I look at her, and she says, “Yeah. I kind of figured.”

What? I don’t think I said a word—but Evie’s eyes are knowing. That, and sympathetic. “You want to sit on the couch by me? I promise I’ll keep my lips far away.”

I shake my head and make myself stand up. “It’s cool. Sorry if I woke you up.”

“I miss you,” she says, as I near the doorway.

I guess that’s all I needed. Half an hour later, I’m asleep.





Nine





Evie




Silly Landon.

I guess he thinks I don’t notice his midnight drop-ins. He’ll come in sometime between midnight and two, stand in the doorway while I feel his eyes on me, and then, when he seems sure that I’m asleep, he’ll sink into the chair beside me.

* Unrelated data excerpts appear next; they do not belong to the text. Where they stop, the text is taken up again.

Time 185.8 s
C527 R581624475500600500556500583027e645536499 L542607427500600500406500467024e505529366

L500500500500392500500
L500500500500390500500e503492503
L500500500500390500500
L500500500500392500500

Maybe it’s strange—the way he watches me, the way I let him—but if he knows I’m awake, he won’t come sit with me. He’ll toss in bed all night. I can’t stand to think about him tangled in his nightmares, in his lonely bed. I wish he’d talk to me again. I wish one night as he sits by the couch that he’d touch me.

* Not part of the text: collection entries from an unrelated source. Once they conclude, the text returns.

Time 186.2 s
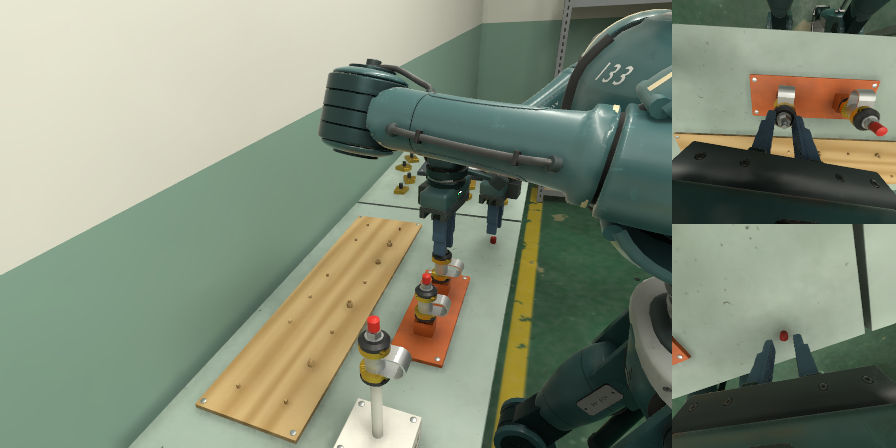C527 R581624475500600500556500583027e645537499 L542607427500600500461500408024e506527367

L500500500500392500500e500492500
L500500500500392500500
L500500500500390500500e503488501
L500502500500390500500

But I can sense his reserve. Even when we ride to and from school together, he stays quiet and distant, flitting nearer to me only to do tiny things, like open a vent I hadn’t noticed had been pushed shut, or, one time, wipe some waffle syrup from my lip. Even that was quick and neat: utilitarian. When we arrive at school, he gets my crutches from the back of the car and brings them to my door. He holds his hands out, and I wrap mine around his, and he helps me out of my low-sitting Focus. Is it wrong that it’s the best part of my day, when Landon touches me?

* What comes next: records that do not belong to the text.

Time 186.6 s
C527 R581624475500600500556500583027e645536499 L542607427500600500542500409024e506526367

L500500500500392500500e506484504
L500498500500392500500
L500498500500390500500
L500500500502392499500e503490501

He carries my bag to homeroom and pulls a spare chair up to my desk for me to prop my foot in. At lunch, he sits beside me, dealing with my crutches, which he props on the other side of him, and getting me napkins or condiments if I forget.

My good friends notice, and Makayla asks me twice about it, but I feign surprise both times.

“I think he’s just a really nice guy.”

Mak knows I’m full of shit.

I go to soccer practice, sitting on the bench, and later—after Dad gives me a boot for my ankle—doing stretches in the grass. I can’t keep my gaze away from Landon. The feeling I get when I watch him run, his strong body moving in a pack, when I hear a swatch of conversation with his low voice braided into the chorus, when I catch him glance over at me—it’s like a drug. I crave him.